Dayton Children’s offers curative treatment for sickle cell disease

Gene therapy, bone marrow transplant now provide cure for painful, chronic condition

Awo and her siblings

Dayton Children’s Hospital is giving patients that have been living with sickle cell disease a new beginning through two different curative treatments in partnership with Nationwide Children’s Hospital.

Sickle cell disease is a lifelong genetic disease that affects the red blood cells. Typically, red blood cells are oval-shaped but in individuals with sickle cell disease, the red blood cells become “sickled” in shape like a crescent moon. This can cause the cells to become stuck in small blood vessels. Individuals can experience pain and anemia and are at increased risk for strokes, organ damage, infections, and other serious health problems. Treatment for sickle cell varies from patient to patient but typically involves treating ‘pain crises,’ which can develop due to weather or overexertion.

The new treatments available for sickle cell patients include gene therapy, which was recently approved by the Food and Drug Administration (FDA) and bone marrow transplant. Both treatments are available to eligible patients through the cellular therapy program, a collaboration between Nationwide Children’s Hospital and Dayton Children’s. This one program, two campus approach allows Dayton-area families to stay close to home for most of their care, while receiving expert transplant care from Nationwide Children’s, one of the top ten children’s cancer hospitals in the country. Nurse coordinators and hematology/oncology providers on both teams work with and support families through the whole process to help them navigate the journey.

“Sickle cell disease has long been known as a chronic, debilitating illness that affects thousands of children and adults,” said Mukund Dole, MD, pediatric hematologist and oncologist at Dayton Children’s. “I am humbled to be able to offer these curative treatment options to our sickle cell patients and give them the opportunity to live a life free of pain from sickle cell disease.”

treatment using gene therapy

In December 2023, the FDA approved two different gene therapy treatments, Casgevy and Lyfgenia, for sickle cell disease for patients 12 years and older. According to the FDA, the therapies are produced from the patients’ own blood stem cells, which are modified then given back as a one-time, single-dose infusion as part of a stem cell transplant. Prior to treatment, a patients’ own stem cells are collected, and then the patient must undergo high-dose chemotherapy, a process that removes cells from the bone marrow so they can be replaced with the modified cells. Following treatment, the patient is required to take medication to prevent rejection of the stem cells.

Dayton Children’s works with Nationwide Children’s to administer these therapies to eligible patients.

treatment using a bone marrow transplant

The other option for treatment is to undergo a bone marrow transplant. A bone marrow or stem cell transplant was previously the only curative option for sickle cell patients.
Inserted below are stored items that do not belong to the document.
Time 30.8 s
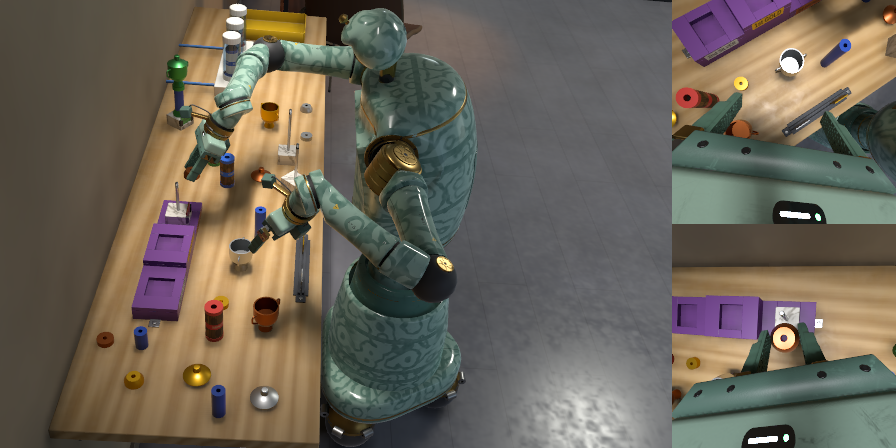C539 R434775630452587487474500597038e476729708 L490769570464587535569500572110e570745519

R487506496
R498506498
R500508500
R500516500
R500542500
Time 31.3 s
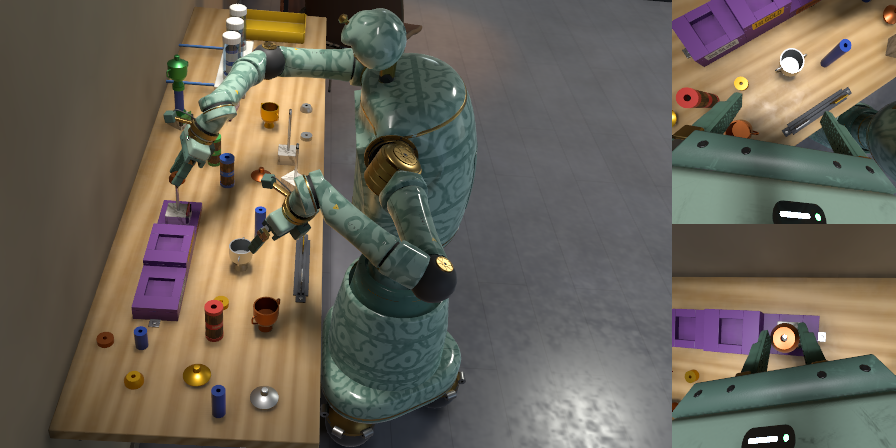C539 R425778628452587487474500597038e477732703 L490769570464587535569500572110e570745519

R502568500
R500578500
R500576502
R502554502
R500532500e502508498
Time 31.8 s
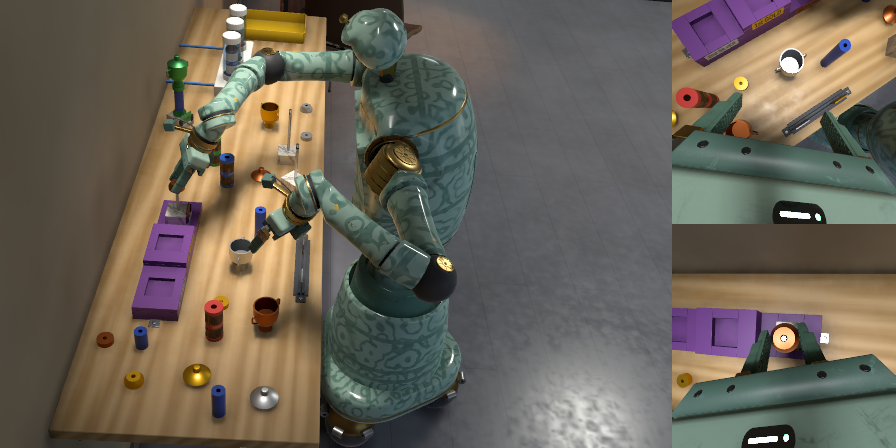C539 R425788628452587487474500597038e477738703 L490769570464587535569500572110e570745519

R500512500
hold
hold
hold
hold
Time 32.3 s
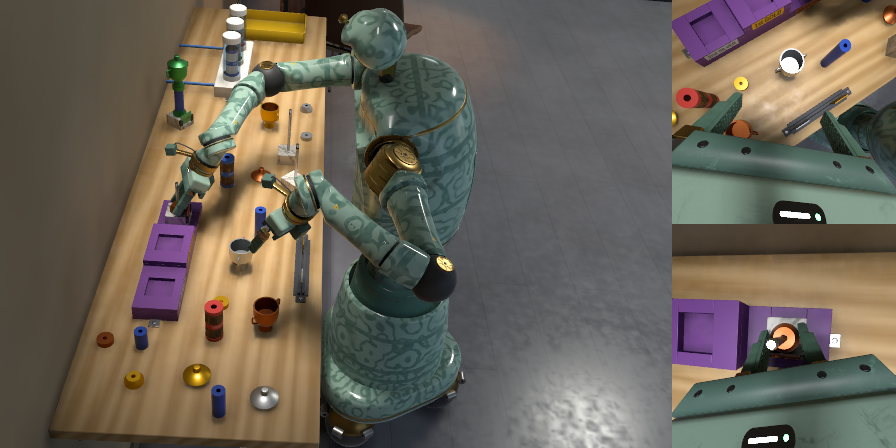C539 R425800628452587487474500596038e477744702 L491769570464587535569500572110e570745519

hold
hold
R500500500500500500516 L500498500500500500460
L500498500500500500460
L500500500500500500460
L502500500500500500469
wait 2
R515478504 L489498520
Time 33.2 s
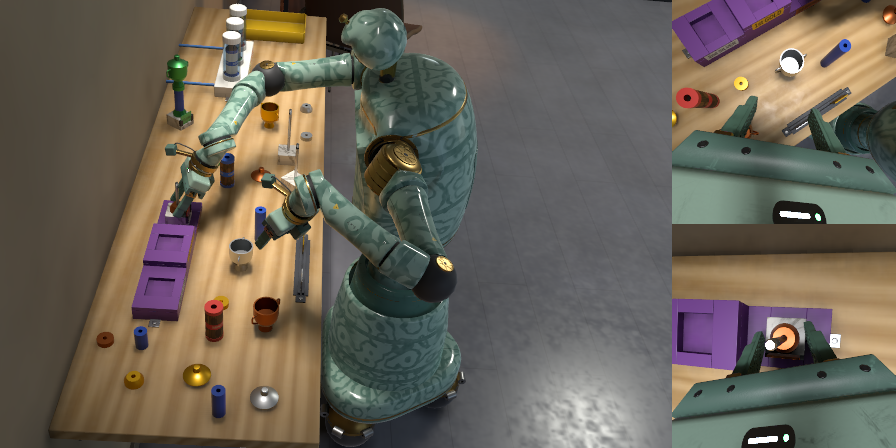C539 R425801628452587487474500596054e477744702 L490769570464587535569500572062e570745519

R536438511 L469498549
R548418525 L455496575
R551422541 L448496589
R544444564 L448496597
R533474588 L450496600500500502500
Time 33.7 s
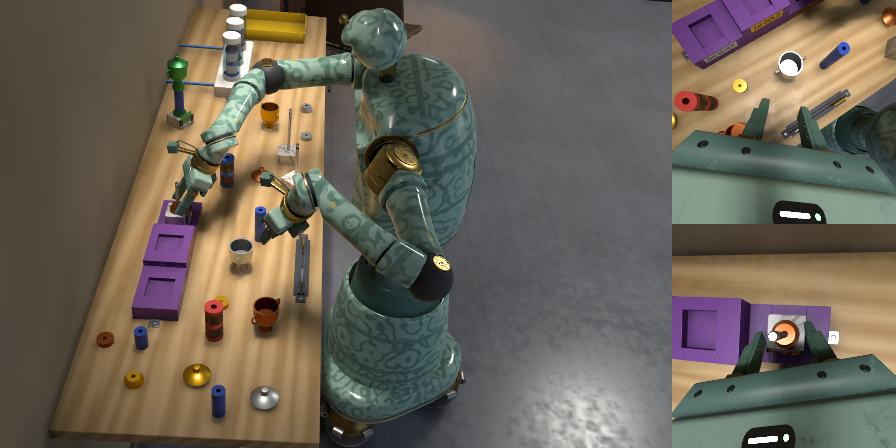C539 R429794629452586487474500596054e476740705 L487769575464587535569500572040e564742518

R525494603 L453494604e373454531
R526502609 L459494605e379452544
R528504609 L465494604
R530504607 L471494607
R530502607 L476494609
It involves removing the abnormal stem cells in the bone marrow and replacing them with healthy ones from a donor, oftentimes the patient’s brother or sister. After the transplant is completed, the patient will stay at the hospital for several weeks for observation and to receive medication to prevent rejection of the new stem cells.

One of the first patients to benefit from this new treatment at Dayton Children’s was Awo (pictured), who spent the first 22 years of her life managing sickle cell disease; from the physical struggles of pain crises and hospital visits to the emotional ones – the impact on her schoolwork, social life and mental health.
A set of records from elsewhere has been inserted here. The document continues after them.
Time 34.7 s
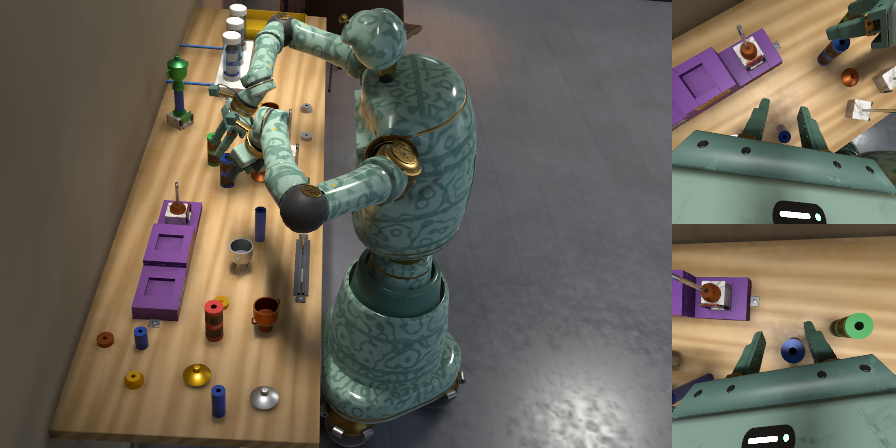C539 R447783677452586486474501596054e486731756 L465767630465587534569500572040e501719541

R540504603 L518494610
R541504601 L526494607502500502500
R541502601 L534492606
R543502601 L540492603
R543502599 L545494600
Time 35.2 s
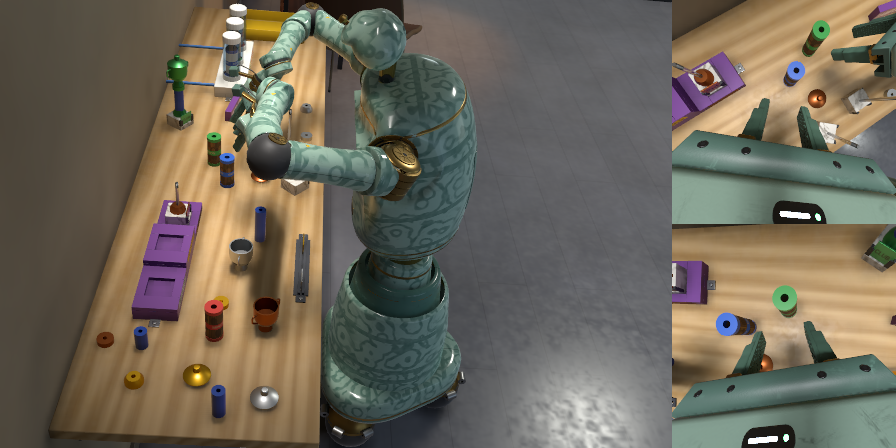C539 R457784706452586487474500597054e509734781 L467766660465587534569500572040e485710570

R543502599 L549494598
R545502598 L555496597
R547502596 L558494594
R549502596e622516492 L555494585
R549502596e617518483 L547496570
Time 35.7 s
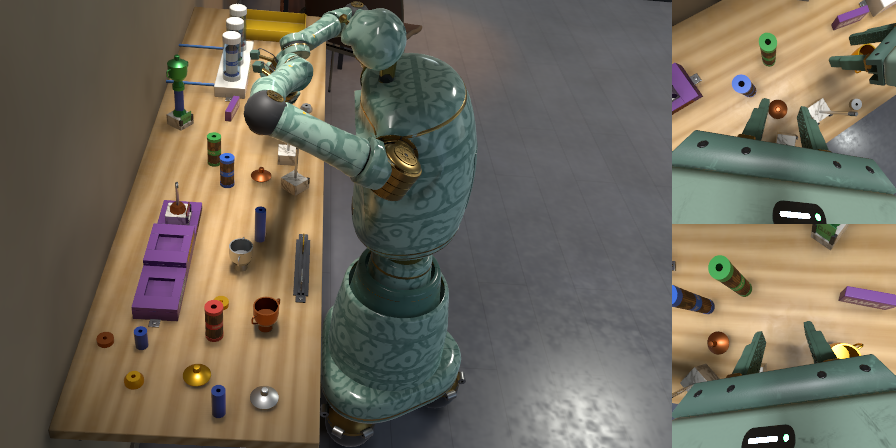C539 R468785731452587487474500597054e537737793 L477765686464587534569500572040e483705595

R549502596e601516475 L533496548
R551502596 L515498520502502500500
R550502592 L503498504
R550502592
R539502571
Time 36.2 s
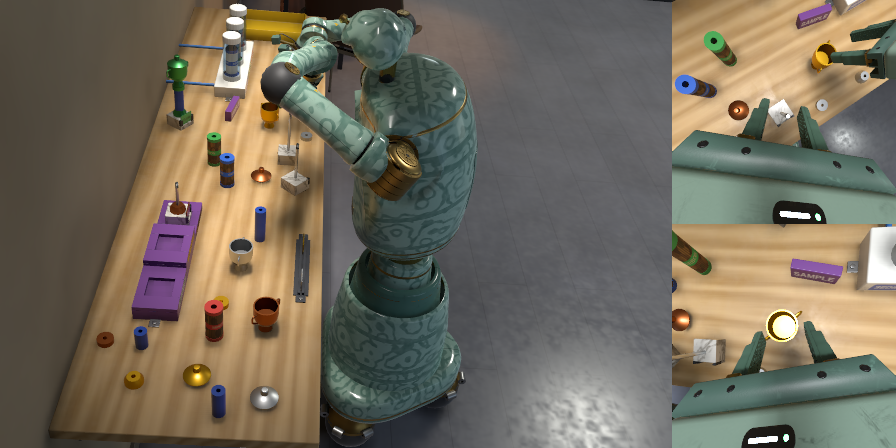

As Awo’s pain started to become more severe, she and her family started to look for new treatment options. After exploring the different the treatments, Awo and her family were referred to the cellular therapy program and decided to move forward with a bone marrow transplant

After receiving treatment, Awo is now cured of sickle cell disease. Awo graduated from the Ohio State University in summer 2022 and will be attending law school at the University of Michigan in fall 2024.
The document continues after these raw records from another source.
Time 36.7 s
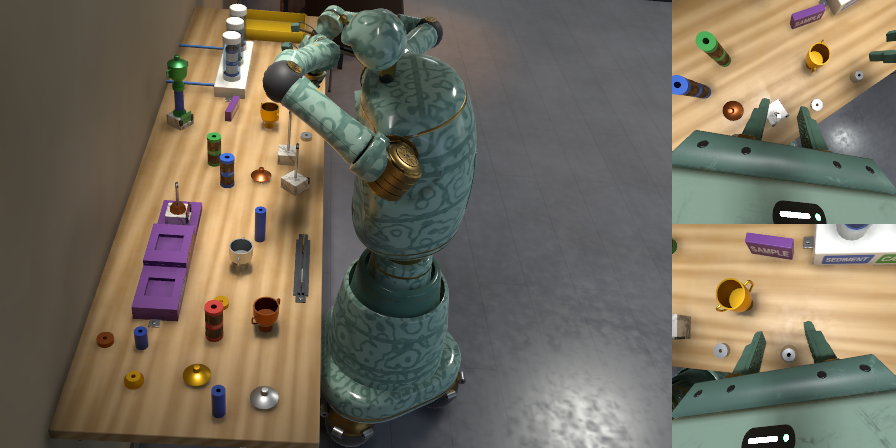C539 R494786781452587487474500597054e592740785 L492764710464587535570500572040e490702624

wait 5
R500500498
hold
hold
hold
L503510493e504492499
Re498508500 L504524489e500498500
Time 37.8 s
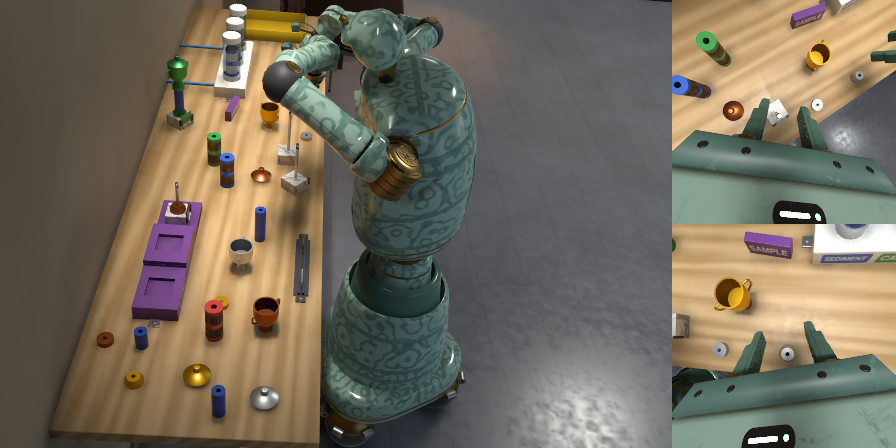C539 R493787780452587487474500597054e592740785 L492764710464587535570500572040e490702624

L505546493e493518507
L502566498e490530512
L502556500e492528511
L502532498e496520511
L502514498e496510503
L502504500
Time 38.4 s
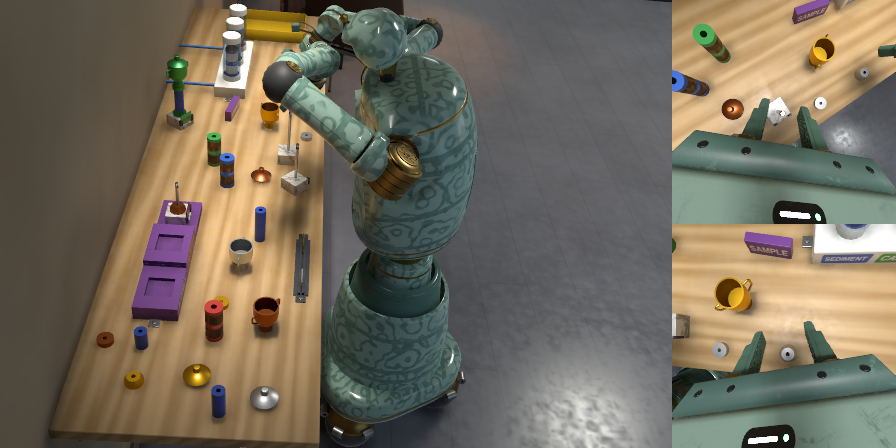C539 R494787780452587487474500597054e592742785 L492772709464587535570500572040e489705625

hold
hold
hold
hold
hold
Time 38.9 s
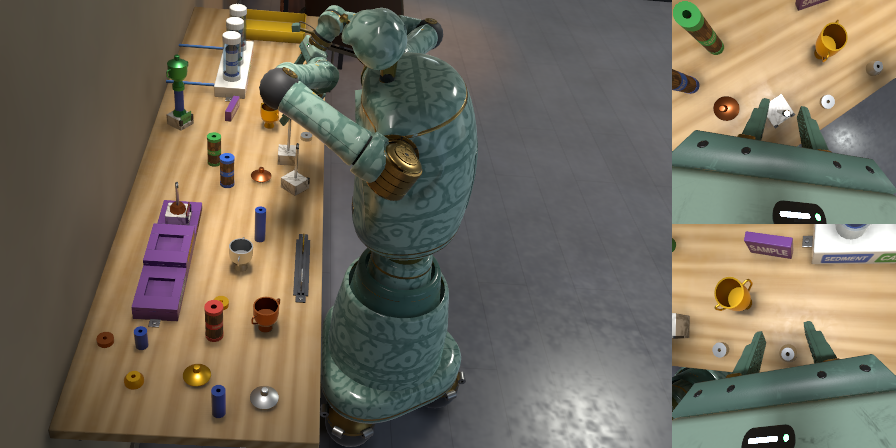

“Seeing patients, like Awo, cured from sickle cell disease is incredibly rewarding,” said Dr. Dole. “These treatment options replace pain and crisis with hope and health. We hope to see more patients from the Dayton region benefit from these treatments and get a chance at a future filled with possibility.”Read Awo's full story

Accessing care

Sickle cell patients that are interested in accessing these treatments should reach out to their hematologist to explore eligibility and available options.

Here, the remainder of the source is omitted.